Civil law: gaat terug op het romeinse recht.
Comman law: gaat terug op de Amerikaanse geschiedenis.
Eenheidsstaat: rechtseenheid. Codificaties zijn vaak een uitdrukking van
de rechtseenheid.
Publiekrecht: Het staatsrecht, strafrecht, bestuursrecht. (Overheid tegen
burger). Gemeenschappelijk hebben deze drie rechtsgebieden het
algemeen belang. Het algemeen belang bepaalt wat strafbaar is, hoe de
indeling van de staat is en op welk gebied de overheid ingrijpt in het
maatschappelijk leven.
Het staat tegen over het privaat recht waar het individueel belang
en groepsbelang staat.
Instrumentele functie: regelt bevoegdheden
Waarborg functie: het beschermen van burgers tegen overheidsoptreden.
Het staatsrecht:
1. Instrumentele functie: het staatsrecht regelt de bevoegdheden die
betrekking hebben op de inrichting van het staatstoestel en het
functioneren daarvan.
De belangrijkste wet is de grondwet. Hier is de bevoegdheid tot
wetgeving geregeld.
2. Waarborg functie: Kenmerkend aan Europese staten is de overheid
die tegenover de onderdanen staat. Die onderdanen hebben bepaald
rechten en waarborgen tegen het ingrijpen van de overheid.
De vrijheidsrechten. Denken, spreken en geloven enzv.
Het strafrecht:
1. Instrumentele functie: Kent de overheid bevoegdheden toe op grond
van opsporen, vervolgen en berechten van gedrag dat de staat
onwenselijk vindt.
De belangrijkste wet is het wetboek van strafrecht.
2. Waarborg functie: De burger heeft bescherming tegenover het
strafrechtelijk overheidsoptreden. Er moet bijvoorbeeld een redelijk
vermoeden van schuld zijn voordat je als verdachte wordt
aangemerkt. Heeft te maken met de diep ingrijpende bevoegdheden
van het strafrecht.
, Het wetboek van strafvordering.
Het bestuursrecht
1. Instrumentele functie: regelt de bevoegdheden op het ingrijpen van
de overheid in het maatschappelijk leven. Te denken valt aan
gezondheid, wonen, verkeer.
Awb
2. Waarborg functies: De burger kan rechtsbescherming ontlenen
tegen over het overheidsingrijpen op een bepaald sociaal
maatschappelijk terrein.
Awb
Je kan niet van tevoren aan geven wat er onder het algemeen belang
valt. Dit is per cultuur, per land, per tijdvak anders. Daarmee is ook niet
duidelijk wat er dan precies allemaal onder publiekrecht valt.

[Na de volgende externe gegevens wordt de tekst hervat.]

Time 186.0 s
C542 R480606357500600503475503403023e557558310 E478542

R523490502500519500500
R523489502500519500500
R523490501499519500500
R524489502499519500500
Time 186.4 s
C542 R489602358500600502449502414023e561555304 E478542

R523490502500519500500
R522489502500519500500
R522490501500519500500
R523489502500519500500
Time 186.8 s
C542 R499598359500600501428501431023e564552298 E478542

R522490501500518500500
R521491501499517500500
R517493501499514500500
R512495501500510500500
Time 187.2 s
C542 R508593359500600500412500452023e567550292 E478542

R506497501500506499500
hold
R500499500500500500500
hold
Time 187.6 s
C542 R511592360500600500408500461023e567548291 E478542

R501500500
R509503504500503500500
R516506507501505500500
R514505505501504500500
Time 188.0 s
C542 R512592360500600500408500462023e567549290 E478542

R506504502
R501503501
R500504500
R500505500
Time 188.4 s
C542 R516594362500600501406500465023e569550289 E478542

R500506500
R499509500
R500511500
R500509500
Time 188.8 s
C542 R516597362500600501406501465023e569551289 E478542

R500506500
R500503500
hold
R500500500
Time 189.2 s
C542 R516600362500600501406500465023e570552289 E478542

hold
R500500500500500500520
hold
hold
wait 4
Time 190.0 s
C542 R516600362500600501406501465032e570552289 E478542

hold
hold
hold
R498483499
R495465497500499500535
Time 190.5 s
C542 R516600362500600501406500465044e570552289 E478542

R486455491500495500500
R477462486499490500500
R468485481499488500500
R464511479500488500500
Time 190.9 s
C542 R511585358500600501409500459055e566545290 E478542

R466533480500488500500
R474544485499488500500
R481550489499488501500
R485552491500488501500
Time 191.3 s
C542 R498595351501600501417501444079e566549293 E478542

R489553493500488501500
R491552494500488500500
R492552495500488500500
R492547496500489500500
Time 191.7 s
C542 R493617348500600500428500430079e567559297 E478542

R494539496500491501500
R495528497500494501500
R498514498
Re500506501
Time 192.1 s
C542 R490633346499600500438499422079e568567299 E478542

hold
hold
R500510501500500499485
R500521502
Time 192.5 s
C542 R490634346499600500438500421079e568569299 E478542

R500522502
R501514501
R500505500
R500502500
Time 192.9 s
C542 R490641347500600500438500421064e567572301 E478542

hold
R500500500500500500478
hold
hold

Diefstal was bijvoorbeeld vroeger bij de romeinen iets
privaatrechtelijks.
Maar er waren ook landen waar alles onder het algemeen belang
viel. Te denken valt aan nazi Duitsland.
Toezicht, voorzieningen en boetes valt onder het bestuursrecht. Je ziet een
verschuiving dat steeds meer taken overgedragen worden aan het
bestuursrecht.
Het bestuursrecht krijgt steeds meer invloed. En krijgt een steeds
grotere greep op onze samenleving. Het gebied van het
publiekrecht ligt niet vast, maar breidt zich steeds meer uit.
De historische ontwikkeling van het publiekrecht:
1. De romeinse tijd tot en met de zestiende eeuw.
Het onderscheid tussen publiek en privaat recht heeft een
Romeinse oorsprong
Het belangrijkste recht was het privaatrecht voor de Romeinen
Het publiek recht had een aanvullende rol: heel veel
publiekrechtelijke verschijnselen werden via privaatrechtelijke
begrippen verklaard. Bijvoorbeeld de verhouden tussen de keizer
en zijn onderdanen. De Romeinen zagen dat in een
privaatrechtelijke overeenkomst: de lastgeving.
Ze kende bijvoorbeeld ook vererving van het gebied van de staat.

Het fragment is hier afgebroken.